Model-based clustering was first introduced by Wolfe in 1963 [53], and is further discussed by Banfield and Raftery [54], McLahlan and Peel [55] and Fraley and Raftery [56]. The underlying idea of model-based clustering is that the observed data in a population actually come from several subpopulations, which we can model separately. Then using finite mixture models, the overall population is modeled as a mixture of these subpopulations.

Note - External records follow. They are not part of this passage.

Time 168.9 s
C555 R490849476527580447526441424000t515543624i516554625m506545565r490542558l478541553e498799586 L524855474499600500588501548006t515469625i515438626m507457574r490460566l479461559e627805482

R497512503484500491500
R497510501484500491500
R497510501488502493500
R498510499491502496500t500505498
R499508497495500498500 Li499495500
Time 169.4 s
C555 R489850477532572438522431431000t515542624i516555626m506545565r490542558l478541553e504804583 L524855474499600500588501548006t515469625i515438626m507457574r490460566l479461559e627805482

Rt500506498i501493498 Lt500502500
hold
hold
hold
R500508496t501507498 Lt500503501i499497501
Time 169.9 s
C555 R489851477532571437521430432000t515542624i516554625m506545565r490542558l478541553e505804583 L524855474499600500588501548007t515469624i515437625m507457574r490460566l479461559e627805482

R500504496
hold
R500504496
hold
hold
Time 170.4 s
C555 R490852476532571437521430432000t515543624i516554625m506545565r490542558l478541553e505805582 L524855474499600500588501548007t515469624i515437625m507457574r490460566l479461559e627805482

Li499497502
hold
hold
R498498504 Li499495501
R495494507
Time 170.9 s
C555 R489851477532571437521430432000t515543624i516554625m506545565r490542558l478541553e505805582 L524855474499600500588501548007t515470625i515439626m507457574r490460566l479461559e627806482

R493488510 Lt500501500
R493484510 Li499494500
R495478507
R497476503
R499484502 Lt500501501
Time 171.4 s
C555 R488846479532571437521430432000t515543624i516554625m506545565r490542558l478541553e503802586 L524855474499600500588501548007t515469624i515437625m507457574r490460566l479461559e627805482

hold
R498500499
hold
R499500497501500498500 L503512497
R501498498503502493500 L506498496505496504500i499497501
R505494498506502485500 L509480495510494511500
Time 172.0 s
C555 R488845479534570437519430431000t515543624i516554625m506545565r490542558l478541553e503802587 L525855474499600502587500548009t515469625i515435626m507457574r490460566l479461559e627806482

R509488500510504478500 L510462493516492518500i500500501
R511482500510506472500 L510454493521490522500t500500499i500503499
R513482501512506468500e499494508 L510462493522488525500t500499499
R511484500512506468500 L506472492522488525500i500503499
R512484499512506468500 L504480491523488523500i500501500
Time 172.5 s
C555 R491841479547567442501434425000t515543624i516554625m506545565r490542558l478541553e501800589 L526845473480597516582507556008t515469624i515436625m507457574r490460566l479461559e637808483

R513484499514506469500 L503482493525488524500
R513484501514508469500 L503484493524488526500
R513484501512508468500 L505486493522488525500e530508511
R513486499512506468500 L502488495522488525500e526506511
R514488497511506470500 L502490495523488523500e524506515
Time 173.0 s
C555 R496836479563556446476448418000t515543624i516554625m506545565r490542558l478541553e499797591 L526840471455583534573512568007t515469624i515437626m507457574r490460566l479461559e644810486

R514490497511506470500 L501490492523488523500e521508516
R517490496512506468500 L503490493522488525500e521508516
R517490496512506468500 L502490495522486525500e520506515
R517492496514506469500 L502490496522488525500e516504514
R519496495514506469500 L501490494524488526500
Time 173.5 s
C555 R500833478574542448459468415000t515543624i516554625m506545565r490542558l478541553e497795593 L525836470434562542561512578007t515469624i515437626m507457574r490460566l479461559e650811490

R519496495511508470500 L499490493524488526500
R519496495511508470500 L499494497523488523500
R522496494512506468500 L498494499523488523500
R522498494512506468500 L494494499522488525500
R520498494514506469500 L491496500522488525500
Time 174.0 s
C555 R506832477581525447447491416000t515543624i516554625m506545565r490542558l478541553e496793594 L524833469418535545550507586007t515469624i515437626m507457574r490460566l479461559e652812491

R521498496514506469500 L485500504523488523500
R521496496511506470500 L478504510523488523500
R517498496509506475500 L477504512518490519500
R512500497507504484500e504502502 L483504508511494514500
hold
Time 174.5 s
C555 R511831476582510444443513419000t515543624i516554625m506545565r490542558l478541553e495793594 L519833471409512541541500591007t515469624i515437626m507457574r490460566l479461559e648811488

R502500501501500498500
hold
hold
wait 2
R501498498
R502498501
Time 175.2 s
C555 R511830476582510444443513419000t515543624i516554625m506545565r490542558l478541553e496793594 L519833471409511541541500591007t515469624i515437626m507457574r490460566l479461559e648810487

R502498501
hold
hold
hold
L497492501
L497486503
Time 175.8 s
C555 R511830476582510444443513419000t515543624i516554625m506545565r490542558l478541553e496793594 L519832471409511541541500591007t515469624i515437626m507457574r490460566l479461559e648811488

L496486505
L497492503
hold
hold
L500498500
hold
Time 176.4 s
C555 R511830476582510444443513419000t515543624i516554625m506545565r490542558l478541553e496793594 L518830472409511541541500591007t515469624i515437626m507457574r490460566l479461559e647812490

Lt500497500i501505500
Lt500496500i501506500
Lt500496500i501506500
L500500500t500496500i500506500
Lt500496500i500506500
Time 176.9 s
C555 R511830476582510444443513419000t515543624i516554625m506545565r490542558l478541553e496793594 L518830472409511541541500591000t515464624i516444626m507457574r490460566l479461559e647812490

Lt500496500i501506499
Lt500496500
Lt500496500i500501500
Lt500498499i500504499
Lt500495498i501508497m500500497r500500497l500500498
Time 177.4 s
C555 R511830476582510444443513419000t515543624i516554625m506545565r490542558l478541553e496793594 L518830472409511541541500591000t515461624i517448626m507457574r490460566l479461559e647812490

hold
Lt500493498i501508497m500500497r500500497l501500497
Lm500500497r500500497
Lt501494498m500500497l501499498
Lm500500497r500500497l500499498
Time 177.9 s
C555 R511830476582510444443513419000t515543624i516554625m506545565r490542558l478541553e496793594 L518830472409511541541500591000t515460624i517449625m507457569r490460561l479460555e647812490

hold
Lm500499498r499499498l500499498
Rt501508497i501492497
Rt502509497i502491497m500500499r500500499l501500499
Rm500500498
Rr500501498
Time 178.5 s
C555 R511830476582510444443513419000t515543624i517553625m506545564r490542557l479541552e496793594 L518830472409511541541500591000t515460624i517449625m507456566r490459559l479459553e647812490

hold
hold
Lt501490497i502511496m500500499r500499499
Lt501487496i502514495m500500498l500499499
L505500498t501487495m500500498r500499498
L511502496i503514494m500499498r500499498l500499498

A mixture model is a probabilistic weighted combination of subpopulations within an overall population. If we consider K possible subpopulations, let \({\mathbf {y}}\) be the dependent variable from density f parametrized by \(\theta _k\), and \(\pi _k\) be the prior probability distribution for subpopulation k. Then the general form for a finite mixture model that has K subpopulations is
$$\begin{aligned} f({\mathbf {y}}) = \sum _{k=1}^K \pi _k f({\mathbf {y}}|\theta _k), \end{aligned}$$
where
$$\begin{aligned} \pi _k \ge 0, \quad \sum _{k=1}^K \pi _k = 1. \end{aligned}$$
Often, it is assumed that each subpopulation follows a Gaussian distribution and \(f({\mathbf {y}})\) is a mixture of Gaussians. Now, thinking of the subpopulations as clusters, the mixture model can be partitioned into clusters using Bayes’ rule. Bayes’ rule provides estimates for the posterior probability that each observation belongs to cluster \(k, \ k= 1, \ldots , K\), namely
$$\begin{aligned} P(k|{\mathbf {y}}) = \frac{\pi _k f({\mathbf {y}}|\theta _k)}{\sum _j\pi _j f({\mathbf {y}}| \theta _j) }. \end{aligned}$$
Thus, observation \({\mathbf {y}}\) is assigned to cluster k, if \(P(k|{\mathbf {y}})>P(k'|{\mathbf {y}})\), \(\forall \ k'\ne k\). To estimate the parameter vector \(\mathbf {\theta } = \{\theta _1, \ldots , \theta _K\}\), we maximize the likelihood function using the Expectation-Maximization (EM) algorithm [57]. Assuming there are N observations, the log-likelihood function is given by
$$\begin{aligned} \ell (\theta ) = \sum _{n=1}^N \log f(y_n) = \sum _{n=1}^N \log \left( \sum _{k=1}^K \pi _k f(y_n| \theta _k) \right) . \end{aligned}$$
(1)
The E-step of the algorithm is to estimate the posterior class probabilities for each observation \(\hat{p}_{nk} = P(k|y_n)\) and then derive the prior class probabilities using the estimates, \(\hat{\pi }_k = \frac{1}{N}\sum _{n=1}^N\hat{p}_{nk}\). Next, the M-step is to maximize the log-likelihood separately for each component using \(\hat{p}_{nk}\) as weights
$$\begin{aligned} \max _{\theta _k} \sum _{n=1}^N \hat{p}_{nk} \log f(y_n|\theta _k). \end{aligned}$$
The algorithm then iterates between steps until the improvement of the log-likelihood function meets the desired tolerance level or the algorithm has reached a maximum number of iterations. As previously stated, each observation is assigned to the cluster that has the maximum posterior probability. Choosing the number of clusters K is a statistical model selection problem decided by some type of information criterion. The criterion that is often used for selecting K, is the Bayesian Information Criterion (BIC) [58] which takes the form
$$\begin{aligned} BIC = 2 \hat{\ell }(\theta ) - p \log (N), \end{aligned}$$
where \(\hat{\ell }(\theta )\) is the maximized log-likelihood from (1) and p is the number of parameters estimated. In model fitting, increasing the number of parameters estimated can increase the log-likelihood of the model, thus the BIC penalizes the log-likelihood by the number of estimated parameters. The model that produces the smallest BIC is chosen as the “best” clustering solution. To implement the approach of model-based clustering, the popular package mclust is used within the statistical software R [59].

Variable selection

While we have chosen several socioeconomic, demographic, and environmental variables to use in our model, it is not necessarily the case that they all contribute to the clustering structure present in the data. These unnecessary variables can make it difficult to fit the model or even degrade the clustering solution. For example, when two variables are correlated and forced into a model together, they can produce a clustering solution with a higher BIC than a model that included only one of the correlated variables. Variable selection helps avoid this problem by recognizing that only one of the correlated variables is useful for clustering the data. Moreover, the inclusion of extra variables in clustering can greatly reduce the interpretability and visualization of the final clustering solution.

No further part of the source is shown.